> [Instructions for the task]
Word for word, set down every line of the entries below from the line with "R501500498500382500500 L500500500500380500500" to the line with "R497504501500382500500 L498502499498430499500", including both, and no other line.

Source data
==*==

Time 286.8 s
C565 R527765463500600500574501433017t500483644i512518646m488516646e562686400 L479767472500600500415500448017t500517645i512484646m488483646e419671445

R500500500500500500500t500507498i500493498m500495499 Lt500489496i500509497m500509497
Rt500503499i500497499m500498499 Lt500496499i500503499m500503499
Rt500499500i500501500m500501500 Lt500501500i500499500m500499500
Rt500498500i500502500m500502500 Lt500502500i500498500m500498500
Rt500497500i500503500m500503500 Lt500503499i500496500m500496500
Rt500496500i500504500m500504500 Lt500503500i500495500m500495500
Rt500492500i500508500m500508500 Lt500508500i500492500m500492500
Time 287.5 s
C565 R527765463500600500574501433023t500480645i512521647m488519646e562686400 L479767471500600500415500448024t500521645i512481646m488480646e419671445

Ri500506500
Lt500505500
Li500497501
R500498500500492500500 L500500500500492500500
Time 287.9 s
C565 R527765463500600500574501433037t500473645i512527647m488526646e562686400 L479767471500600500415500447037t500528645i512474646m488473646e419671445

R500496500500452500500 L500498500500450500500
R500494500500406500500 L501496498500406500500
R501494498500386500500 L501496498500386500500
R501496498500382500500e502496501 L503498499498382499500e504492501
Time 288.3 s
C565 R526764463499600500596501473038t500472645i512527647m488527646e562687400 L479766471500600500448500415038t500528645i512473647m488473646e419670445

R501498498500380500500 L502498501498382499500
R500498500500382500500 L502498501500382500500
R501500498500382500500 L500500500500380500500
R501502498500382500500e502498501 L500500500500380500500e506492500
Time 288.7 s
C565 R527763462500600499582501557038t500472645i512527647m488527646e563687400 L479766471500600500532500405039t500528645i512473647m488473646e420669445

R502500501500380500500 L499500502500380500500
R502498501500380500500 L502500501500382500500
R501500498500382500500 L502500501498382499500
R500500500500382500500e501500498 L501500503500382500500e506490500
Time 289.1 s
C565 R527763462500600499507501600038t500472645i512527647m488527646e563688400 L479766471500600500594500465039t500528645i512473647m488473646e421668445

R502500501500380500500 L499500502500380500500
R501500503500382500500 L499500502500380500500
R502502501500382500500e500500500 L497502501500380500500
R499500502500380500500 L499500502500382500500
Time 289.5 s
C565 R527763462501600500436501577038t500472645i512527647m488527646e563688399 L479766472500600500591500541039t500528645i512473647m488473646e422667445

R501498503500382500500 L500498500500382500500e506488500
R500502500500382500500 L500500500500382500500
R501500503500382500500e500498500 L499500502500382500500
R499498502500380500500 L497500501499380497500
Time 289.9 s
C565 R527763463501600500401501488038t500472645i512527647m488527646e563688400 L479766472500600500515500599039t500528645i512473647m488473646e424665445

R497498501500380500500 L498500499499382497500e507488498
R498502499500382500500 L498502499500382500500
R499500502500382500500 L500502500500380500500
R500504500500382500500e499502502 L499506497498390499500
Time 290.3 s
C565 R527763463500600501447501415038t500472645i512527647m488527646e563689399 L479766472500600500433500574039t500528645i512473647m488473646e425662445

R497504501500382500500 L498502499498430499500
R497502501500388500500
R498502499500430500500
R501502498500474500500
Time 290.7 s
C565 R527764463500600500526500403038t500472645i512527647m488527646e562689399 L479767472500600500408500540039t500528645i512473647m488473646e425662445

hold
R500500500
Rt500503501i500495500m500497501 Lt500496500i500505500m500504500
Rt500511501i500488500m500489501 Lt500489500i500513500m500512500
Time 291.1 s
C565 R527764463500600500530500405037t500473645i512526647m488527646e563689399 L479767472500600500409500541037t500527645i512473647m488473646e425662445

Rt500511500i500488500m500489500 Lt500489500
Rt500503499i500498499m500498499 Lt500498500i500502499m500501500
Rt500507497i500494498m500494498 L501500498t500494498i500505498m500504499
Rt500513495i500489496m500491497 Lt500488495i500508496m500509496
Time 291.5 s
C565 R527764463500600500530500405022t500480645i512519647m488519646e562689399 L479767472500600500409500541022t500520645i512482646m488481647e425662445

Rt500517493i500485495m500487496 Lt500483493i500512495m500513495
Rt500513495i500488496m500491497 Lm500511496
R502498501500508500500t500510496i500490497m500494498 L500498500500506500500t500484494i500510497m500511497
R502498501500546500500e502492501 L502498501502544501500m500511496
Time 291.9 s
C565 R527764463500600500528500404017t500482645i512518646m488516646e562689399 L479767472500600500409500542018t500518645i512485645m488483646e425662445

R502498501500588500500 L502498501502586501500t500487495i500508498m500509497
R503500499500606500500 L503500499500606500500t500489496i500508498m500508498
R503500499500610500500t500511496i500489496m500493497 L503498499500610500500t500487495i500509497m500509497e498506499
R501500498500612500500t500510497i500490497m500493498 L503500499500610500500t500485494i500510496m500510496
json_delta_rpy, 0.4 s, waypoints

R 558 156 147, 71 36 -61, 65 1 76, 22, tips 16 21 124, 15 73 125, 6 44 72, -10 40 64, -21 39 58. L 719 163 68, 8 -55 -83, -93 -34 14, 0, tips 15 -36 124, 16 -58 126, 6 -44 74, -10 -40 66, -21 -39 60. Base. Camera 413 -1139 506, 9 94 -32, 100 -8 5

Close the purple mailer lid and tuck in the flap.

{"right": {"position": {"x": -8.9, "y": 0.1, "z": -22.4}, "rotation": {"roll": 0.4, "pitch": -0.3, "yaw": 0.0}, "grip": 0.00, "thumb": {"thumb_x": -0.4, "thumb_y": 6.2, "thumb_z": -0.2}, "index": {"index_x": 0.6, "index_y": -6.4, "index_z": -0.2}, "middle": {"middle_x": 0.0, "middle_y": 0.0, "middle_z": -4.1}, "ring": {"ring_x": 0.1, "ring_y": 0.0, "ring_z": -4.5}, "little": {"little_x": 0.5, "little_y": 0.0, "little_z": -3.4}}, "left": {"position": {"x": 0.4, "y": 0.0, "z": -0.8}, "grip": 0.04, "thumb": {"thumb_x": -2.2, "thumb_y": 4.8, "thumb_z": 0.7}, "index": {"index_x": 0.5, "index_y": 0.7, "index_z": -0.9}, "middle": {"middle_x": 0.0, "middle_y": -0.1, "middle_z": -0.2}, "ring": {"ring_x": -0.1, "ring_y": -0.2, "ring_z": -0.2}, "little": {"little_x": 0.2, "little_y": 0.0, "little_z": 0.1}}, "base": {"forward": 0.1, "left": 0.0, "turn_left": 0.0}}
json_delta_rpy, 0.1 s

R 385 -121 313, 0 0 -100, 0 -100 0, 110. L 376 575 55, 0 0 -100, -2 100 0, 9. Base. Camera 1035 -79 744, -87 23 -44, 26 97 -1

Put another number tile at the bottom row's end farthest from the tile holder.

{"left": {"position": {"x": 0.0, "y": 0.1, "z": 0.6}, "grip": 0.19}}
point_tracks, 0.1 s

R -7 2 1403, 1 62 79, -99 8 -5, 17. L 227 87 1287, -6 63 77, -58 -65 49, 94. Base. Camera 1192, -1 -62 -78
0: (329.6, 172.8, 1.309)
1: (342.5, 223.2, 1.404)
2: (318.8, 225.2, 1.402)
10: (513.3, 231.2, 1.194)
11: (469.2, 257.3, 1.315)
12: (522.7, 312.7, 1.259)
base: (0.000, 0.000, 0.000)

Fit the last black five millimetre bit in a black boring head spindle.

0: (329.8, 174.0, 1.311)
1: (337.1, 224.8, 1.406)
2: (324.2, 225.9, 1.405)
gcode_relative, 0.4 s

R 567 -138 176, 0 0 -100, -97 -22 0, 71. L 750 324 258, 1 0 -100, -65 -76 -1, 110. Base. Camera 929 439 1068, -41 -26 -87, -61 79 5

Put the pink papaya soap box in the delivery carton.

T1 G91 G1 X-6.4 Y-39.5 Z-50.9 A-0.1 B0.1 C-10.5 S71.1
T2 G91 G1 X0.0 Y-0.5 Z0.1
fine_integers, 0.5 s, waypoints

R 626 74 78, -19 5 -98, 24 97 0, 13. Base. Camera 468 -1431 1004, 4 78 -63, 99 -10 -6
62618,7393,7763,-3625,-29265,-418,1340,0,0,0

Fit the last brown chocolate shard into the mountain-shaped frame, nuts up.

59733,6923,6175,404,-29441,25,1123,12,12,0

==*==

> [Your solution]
R501500498500382500500 L500500500500380500500
R501502498500382500500e502498501 L500500500500380500500e506492500
Time 288.7 s
C565 R527763462500600499582501557038t500472645i512527647m488527646e563687400 L479766471500600500532500405039t500528645i512473647m488473646e420669445

R502500501500380500500 L499500502500380500500
R502498501500380500500 L502500501500382500500
R501500498500382500500 L502500501498382499500
R500500500500382500500e501500498 L501500503500382500500e506490500
Time 289.1 s
C565 R527763462500600499507501600038t500472645i512527647m488527646e563688400 L479766471500600500594500465039t500528645i512473647m488473646e421668445

R502500501500380500500 L499500502500380500500
R501500503500382500500 L499500502500380500500
R502502501500382500500e500500500 L497502501500380500500
R499500502500380500500 L499500502500382500500
Time 289.5 s
C565 R527763462501600500436501577038t500472645i512527647m488527646e563688399 L479766472500600500591500541039t500528645i512473647m488473646e422667445

R501498503500382500500 L500498500500382500500e506488500
R500502500500382500500 L500500500500382500500
R501500503500382500500e500498500 L499500502500382500500
R499498502500380500500 L497500501499380497500
Time 289.9 s
C565 R527763463501600500401501488038t500472645i512527647m488527646e563688400 L479766472500600500515500599039t500528645i512473647m488473646e424665445

R497498501500380500500 L498500499499382497500e507488498
R498502499500382500500 L498502499500382500500
R499500502500382500500 L500502500500380500500
R500504500500382500500e499502502 L499506497498390499500
Time 290.3 s
C565 R527763463500600501447501415038t500472645i512527647m488527646e563689399 L479766472500600500433500574039t500528645i512473647m488473646e425662445

R497504501500382500500 L498502499498430499500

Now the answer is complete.